Beware of common errors:


- Future interests. The $15,000 annual exclusion applies only to present interests, such as outright gifts. Gifts of future interests, such as transfers to a trust for a beneficiaries benefit, aren’t covered, so you’re required to report them on Form 709 even if they’re less than $15,000. Be aware, however, that it’s possible for gifts in trust to meet the present interest requirement by giving beneficiaries so-called Crummey withdrawal powers (the right to withdraw a contribution for a limited time after it’s made).


- Spousal gifts. As previously noted, gifts to a U.S. citizen spouse are not reported on Form 709. However, if you make a gift to a trust for your spouse’s benefit, the trust must 1) provide that your spouse is entitled to all the trust’s income for life, payable at least annually, 2) give your spouse a general power of appointment over its assets and 3) not be subject to any other person’s power of appointment. Otherwise, the gift must be reported. And, gifts to a non-citizen spouse: If they exceed the $159,000 annual exclusion, they must be reported whether they’re outright gifts or gifts in trust.
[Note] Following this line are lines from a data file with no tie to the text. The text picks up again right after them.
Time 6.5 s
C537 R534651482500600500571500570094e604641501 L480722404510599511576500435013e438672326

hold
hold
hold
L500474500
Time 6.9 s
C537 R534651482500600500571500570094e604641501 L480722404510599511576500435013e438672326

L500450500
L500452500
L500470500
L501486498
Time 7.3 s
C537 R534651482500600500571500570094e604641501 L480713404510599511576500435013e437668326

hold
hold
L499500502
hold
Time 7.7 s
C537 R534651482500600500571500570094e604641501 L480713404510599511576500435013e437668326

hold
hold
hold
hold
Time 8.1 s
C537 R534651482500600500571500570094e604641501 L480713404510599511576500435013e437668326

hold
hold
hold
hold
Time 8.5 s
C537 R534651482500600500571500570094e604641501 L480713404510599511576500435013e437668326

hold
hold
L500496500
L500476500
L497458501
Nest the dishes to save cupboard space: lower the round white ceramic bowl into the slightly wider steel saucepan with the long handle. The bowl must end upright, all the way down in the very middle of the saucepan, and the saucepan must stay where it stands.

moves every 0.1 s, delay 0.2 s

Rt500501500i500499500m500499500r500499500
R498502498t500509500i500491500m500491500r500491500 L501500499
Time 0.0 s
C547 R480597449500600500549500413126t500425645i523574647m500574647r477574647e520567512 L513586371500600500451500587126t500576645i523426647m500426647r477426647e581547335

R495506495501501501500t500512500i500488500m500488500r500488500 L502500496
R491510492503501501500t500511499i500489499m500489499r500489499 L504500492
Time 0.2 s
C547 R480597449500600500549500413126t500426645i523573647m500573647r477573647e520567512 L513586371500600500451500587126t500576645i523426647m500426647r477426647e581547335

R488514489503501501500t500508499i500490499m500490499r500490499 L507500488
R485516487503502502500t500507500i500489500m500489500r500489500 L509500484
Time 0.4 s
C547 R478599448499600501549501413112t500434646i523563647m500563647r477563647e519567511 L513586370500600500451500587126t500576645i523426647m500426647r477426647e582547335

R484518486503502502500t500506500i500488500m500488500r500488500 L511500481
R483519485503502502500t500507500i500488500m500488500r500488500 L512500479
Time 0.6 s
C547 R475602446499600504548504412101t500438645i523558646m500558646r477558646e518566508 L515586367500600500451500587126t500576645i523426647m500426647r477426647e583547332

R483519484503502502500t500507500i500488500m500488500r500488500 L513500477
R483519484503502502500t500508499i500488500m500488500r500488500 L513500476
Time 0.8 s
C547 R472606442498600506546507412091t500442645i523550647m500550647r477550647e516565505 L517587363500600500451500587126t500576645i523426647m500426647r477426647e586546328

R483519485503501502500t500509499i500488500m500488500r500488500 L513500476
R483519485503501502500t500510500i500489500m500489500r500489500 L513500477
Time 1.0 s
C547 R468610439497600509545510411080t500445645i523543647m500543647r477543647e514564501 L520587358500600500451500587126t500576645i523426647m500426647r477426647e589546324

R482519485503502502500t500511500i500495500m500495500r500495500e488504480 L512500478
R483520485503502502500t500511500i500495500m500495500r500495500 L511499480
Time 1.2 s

- Gift splitting. Spouses may elect to split a gift to a child or other donee, so that each spouse is deemed to have made one-half of the gift, even if one spouse wrote the check. This allows married couples to combine their annual exclusions and give up to $30,000 to each donee. To make the election, the donor spouse must file Form 709, and the other spouse must sign a consent or, in some cases, file a separate gift tax return. Keep in mind that, once you make this election, you and your spouse must split all gifts to third parties during that tax year.


- 529 plans. You can contribute up to five times the annual gift allowance of $15,000, per beneficiary in a single year without gift tax as long as no additional gifts are made to the same beneficiary during the next four years. This means that you can contribute up to $75,000 ($150,000 for married couples) for your beneficiary today and elect to treat your contribution as made over a five calendar-year period for gift tax purposes. To take advantage of this benefit, you must file an election on Form 709.


Sometimes it may be useful to file a gift tax return, even if one is not required. For example, if you make annual exclusion gifts of hard to value assets, such as interests in a closely held business, a gift tax return that meets “adequate disclosure” requirements will trigger the three-year statute of limitations period for audits. If you don’t file a gift tax return, the IRS has unlimited time to challenge the value of your gifts.